If you want to search only through DOCX files, enter the file mask *.do[ct][xm] in the “include files” box on the File Selector panel. When DOCX files are treated as compound documents, the file masks still include and exclude the DOCX files themselves rather than the files they contain. Target and backup settings on the Action panel also make PowerGREP save and back up DOCX files as a whole, even though the search results will show the replacements made in the XML files inside the DOCX files.

This file selection is available in the PowerGREP5.pgl library as “Office: Search through the raw XML inside DOCX files”.

To effectively work with the XML, you will likely want to use file sectioning. This makes it easy to restrict the main part of the action to the contents of specific XML tags. The XML in DOCX files does not have line breaks. So you need to change “context type” to avoid heaps of XML on the Results Panel.

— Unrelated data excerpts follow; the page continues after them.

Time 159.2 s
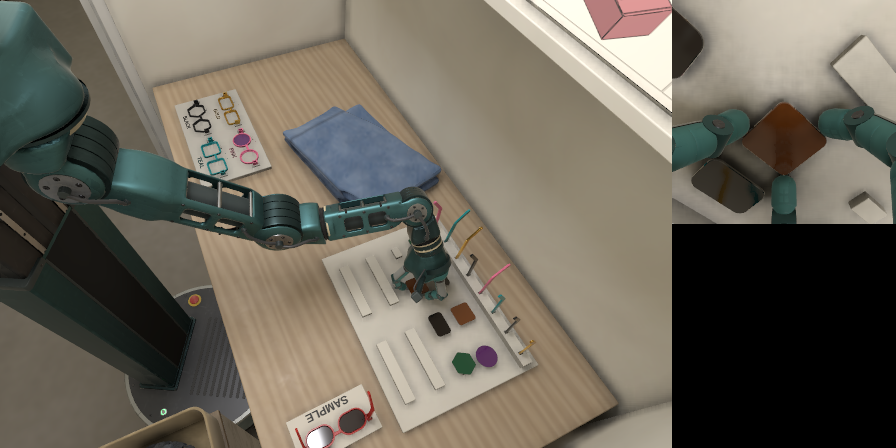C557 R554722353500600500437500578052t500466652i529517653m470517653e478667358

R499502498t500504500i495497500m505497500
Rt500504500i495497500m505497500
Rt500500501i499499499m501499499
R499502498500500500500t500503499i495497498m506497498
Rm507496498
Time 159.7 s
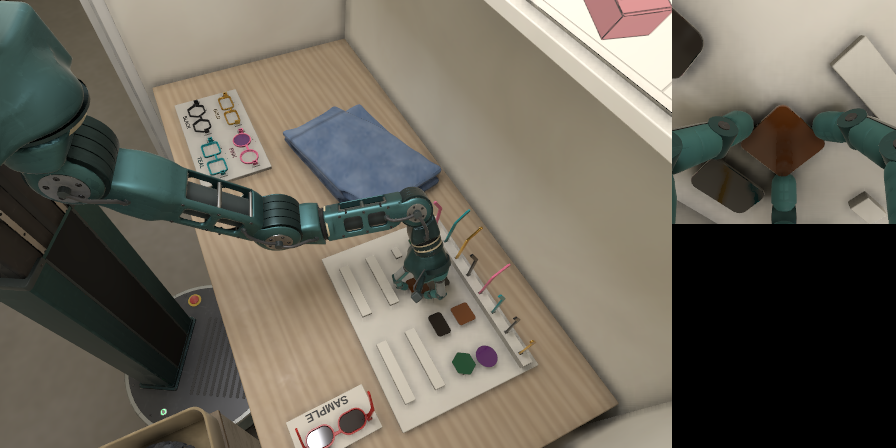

Select “use sections as context” when using file sectioning. Otherwise, set it to “no context” or to “search for context” with <?+[^<>]++>?+ as the context regex. This regex matches a single XML tag or the text between two tags. If your replacement string contains reserved XML characters, use extra processing to automatically replace those.

To search-and-replace through the body text of DOCX files, for example, take these steps on the Action panel:

  1. Start with a fresh action.
  2. Set the action type to “search and replace”.
  3. Enter the text to search for and replace with.
  4. Select “search and collect sections” from the “file sectioning” list. Leave the section search type as “regular expression”.
  5. In the Section Search box, enter the regular expression <w:t>([^<]++)</w:t>. This regular expression matches a pair of <w:t> and </w:t> XML tags, and the text between them. In Word .docx files, all printable text is stored between such tags. Turn on “case sensitive search” in the file sectioning for better performance. XML tags are case sensitive.
  6. In the Section Collect box, enter the backreference \1 to restrict the main action to the contents of the <w:t> tag.
  7. Turn on “extra processing”.
  8. Set the extra processing search type to “delimited literal text”, the “extra term delimiter” to a comma, and the “extra pair delimiter” to an equals sign.
  9. Enter <=&lt;,>=&gt;,&=&amp; into the “extra processing search” box.
  10. Make sure “non-overlapping search” is turned on for extra processing.
  11. Set “context type” to “use sections as context”.
  12. Click the Preview button to run the action.

This example is available in the PowerGREP5.pgl library as “Office: Search-and-replace in printable text in the raw XML inside DOCX files”.